Julio felt tears stinging his eyes. “Is true, Antonio. I am make big mistake. You write for me letter. Next year I go for the school.”

“I work hard for education. For write, I get paid. El Grafico, she pay me, for poetry, ten cents a word. For prose, one cents. First-class rates.”

“I pay you, Antonio. Write beautiful letter. I pay you first-class rates. How much for this, Antonio?”

“For letter, prose composition, is one cents a word. Same rates I get, El Grafico.”

Antonio rolled a clean sheet of paper under the platen and began to write. Julio Sal stood behind him and watched the letters dance across the white background.

“Good,” said Julio. “Is wonderful. Write whole lots, Antonio. I pay one penny for the word.”

The creative instinct in Antonio Repollo at once grew cold. He swung around and shook his hand under the fine nose of Julio Sal. “How do you know is good or bad? You cannot read the English good. How you know this?”
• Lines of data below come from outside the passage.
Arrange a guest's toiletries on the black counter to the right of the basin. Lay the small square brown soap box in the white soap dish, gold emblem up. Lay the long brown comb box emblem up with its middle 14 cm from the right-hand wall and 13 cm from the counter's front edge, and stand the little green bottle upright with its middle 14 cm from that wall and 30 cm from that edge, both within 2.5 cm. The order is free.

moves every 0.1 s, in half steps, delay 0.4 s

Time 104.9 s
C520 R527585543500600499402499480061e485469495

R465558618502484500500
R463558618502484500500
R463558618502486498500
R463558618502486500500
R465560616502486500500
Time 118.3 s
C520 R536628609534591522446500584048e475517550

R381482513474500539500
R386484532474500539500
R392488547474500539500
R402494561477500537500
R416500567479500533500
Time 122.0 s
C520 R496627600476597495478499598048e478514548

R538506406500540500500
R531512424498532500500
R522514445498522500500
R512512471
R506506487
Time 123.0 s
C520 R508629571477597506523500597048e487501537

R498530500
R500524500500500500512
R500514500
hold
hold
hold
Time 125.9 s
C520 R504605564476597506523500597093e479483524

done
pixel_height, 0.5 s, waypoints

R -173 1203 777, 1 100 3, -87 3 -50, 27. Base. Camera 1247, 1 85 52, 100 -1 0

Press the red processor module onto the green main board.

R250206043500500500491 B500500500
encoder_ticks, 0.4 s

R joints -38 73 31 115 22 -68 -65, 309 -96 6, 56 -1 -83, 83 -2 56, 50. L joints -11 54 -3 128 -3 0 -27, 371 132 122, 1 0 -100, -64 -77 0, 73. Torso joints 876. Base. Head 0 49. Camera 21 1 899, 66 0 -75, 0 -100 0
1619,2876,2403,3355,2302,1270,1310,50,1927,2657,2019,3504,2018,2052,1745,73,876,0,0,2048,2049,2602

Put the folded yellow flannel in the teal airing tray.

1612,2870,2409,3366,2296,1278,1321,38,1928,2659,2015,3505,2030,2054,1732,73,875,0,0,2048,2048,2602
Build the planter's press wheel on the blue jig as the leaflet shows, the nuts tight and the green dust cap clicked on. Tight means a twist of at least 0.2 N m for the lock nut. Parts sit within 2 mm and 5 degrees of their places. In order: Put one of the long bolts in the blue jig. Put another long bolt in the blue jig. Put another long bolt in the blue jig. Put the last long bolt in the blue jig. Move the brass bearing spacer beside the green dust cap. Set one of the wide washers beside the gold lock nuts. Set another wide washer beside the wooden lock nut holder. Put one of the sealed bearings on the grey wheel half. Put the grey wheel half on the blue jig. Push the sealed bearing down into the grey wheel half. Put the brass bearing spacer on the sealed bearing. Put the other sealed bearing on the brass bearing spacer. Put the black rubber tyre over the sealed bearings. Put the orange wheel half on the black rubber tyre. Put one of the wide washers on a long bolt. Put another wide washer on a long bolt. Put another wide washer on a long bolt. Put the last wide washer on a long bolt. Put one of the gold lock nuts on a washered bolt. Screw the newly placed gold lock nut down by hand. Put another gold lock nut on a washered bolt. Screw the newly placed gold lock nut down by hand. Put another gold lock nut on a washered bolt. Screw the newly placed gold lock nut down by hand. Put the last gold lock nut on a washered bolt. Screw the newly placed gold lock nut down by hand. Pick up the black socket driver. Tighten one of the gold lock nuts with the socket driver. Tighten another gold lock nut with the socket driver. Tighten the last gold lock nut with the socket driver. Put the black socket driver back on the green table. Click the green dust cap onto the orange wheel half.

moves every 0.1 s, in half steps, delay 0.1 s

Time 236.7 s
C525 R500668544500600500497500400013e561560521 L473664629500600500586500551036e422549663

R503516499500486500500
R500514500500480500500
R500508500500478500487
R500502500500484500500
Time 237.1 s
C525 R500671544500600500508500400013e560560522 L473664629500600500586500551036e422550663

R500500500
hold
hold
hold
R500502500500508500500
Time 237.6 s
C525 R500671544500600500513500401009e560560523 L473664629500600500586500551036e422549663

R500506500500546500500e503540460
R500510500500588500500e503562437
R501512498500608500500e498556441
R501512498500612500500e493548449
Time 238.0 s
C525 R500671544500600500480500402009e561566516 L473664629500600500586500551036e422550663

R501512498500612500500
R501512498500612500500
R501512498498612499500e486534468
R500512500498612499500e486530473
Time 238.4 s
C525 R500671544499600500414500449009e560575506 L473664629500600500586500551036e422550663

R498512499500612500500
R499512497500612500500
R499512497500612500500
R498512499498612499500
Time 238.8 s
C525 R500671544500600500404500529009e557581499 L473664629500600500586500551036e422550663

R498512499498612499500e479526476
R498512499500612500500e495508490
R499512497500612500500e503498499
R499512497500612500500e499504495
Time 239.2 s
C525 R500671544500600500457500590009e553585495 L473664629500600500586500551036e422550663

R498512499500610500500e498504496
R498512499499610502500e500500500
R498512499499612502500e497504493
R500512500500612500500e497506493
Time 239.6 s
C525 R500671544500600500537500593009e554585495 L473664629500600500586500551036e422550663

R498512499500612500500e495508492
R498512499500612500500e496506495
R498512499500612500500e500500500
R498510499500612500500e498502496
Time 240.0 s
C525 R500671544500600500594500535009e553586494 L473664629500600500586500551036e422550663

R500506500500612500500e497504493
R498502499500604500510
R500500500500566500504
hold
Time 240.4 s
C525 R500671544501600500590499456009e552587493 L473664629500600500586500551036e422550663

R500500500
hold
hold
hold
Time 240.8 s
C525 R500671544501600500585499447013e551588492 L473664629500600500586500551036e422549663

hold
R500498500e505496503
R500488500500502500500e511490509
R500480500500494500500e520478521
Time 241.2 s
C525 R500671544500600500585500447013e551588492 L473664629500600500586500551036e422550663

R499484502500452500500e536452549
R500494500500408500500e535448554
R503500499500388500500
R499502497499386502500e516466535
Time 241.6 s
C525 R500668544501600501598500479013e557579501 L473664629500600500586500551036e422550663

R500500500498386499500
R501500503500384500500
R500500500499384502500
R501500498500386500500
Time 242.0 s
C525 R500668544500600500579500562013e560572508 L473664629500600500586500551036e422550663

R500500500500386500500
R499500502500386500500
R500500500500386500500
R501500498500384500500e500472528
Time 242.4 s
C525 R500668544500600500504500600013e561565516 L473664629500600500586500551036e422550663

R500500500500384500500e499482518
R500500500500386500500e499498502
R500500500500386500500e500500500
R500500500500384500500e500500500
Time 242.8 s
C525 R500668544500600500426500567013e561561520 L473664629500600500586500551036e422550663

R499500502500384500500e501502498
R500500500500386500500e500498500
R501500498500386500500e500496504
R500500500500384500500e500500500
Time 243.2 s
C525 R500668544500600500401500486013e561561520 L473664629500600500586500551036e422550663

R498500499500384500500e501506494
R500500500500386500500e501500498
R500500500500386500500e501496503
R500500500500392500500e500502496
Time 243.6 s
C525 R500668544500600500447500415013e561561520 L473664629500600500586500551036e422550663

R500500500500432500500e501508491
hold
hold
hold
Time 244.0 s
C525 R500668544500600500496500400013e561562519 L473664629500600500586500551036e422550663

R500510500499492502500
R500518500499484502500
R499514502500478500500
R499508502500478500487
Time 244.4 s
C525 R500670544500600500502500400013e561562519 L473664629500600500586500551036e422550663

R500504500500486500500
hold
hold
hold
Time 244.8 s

“She look good, Antonio. Look fine.”

“I read to you,” said Antonio. “I wish to give satisfaction all the time.” As though harking to a distant foghorn, Julio Sal looked out the window and listened as Antonio read:

 


Dear Miss Helen: The Immortal Bard has said, ‘What's in a name?' I concur. And though I know not how you are yclept for a sumame, it matters little. Oh, Miss Helen! Lugubrious is often the way of amour; profound its interpretations; powerful its judgments. Oh, bright Diana of the Dance! My love for you is like a muted trumpet sobbing among the brasses. Destiny has brought us together, and the aroma of devotion rises from your Humble Servant—

 

Julio Sal shook his head. “Is no good, Antonio. Is terrible. Steenk.”

“Is wonderful!” shouted Repollo. “Better than my stuff for El Grafico!”

Julio Sal sighed at the moon. “Antonio, you write, I talk. You put 'em down what I say.”

A haughty shrug from Antonio. He lifted his palms. “As you wish, Julio. Same price for dictation. One cents a word.”